Press secretary Jay Carney said the Obamas will visit New York City, where the World Trade Center was destroyed. They and Vice President Joe Biden will also attend the ceremony in Shanksville, Pa., and the Obamas will appear at the Pentagon commemoration as well.

On the morning of Sept. 11, 2001, 19 terrorists associated with al-Qaida hijacked four passenger airliners. They crashed two of the craft into the World Trade Center, and its twin towers collapsed within hours. A third airliner crashed into the Pentagon, and the fourth, apparently bound for the nation’s capital, crashed into a field in Pennsylvania after passengers tried to regain control of the plane.

Nearly 3,000 people died in the attacks, which led to the George W. Bush administration’s war on terror and the invasion of Afghanistan, and was a contributing factor to the events that led to the war in Iraq. The Obama administration has been withdrawing troops from both theaters.

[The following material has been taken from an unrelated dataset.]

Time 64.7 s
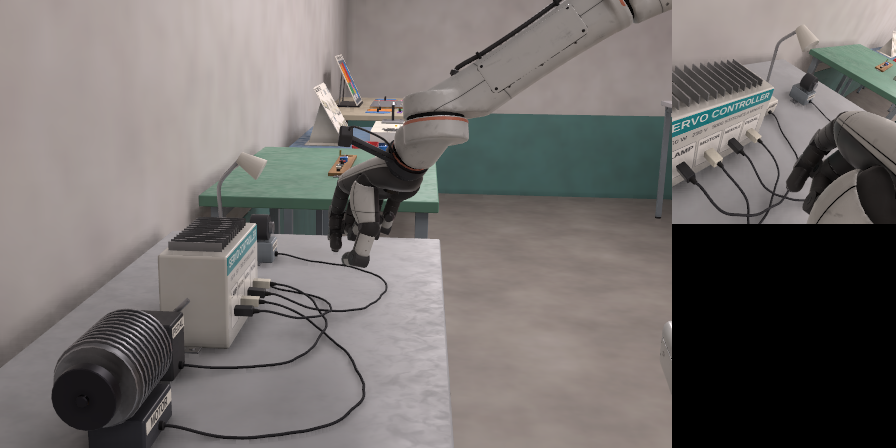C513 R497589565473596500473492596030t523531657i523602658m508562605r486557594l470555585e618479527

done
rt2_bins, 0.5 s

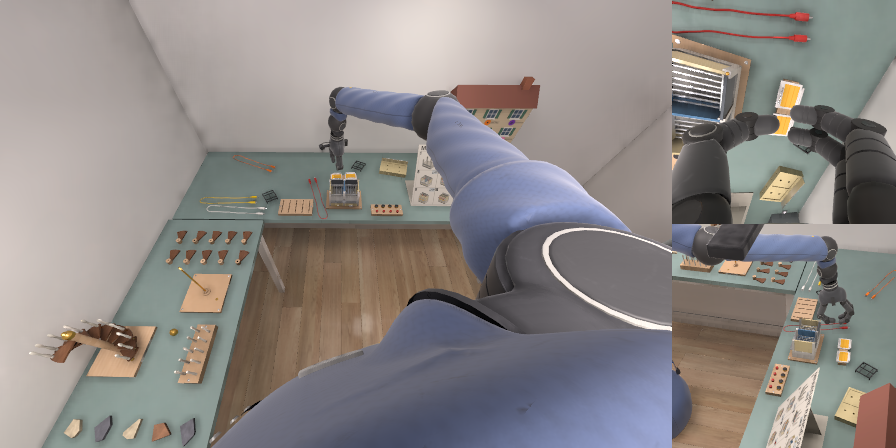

Al-Qaida leader Osama bin Laden became a hunted man after the attacks. In May, the United States killed bin Laden in a raid on his compound in Pakistan.

At the ceremonies in September, the Obamas are to pay tribute to those killed on 9/11. The president will also honor the members of the military who have served in the wars, the White House said.

New York officials had previously announced that they were planning a major event for the 10th anniversary.

In addition to the Obamas, former President Bush, whose popularity in office reached its height in the wake of the attacks, is expected to attend. Former New York Gov. George Pataki and Rudolph Giuliani, who became the nation’s most famous mayor for the way he handled the attack and its aftermath in New York, are also scheduled to attend.

“This cannot be political,” current New York Mayor Michael Bloomberg said in announcing the commemoration. “No speeches whatsoever. It’s not an appropriate thing.”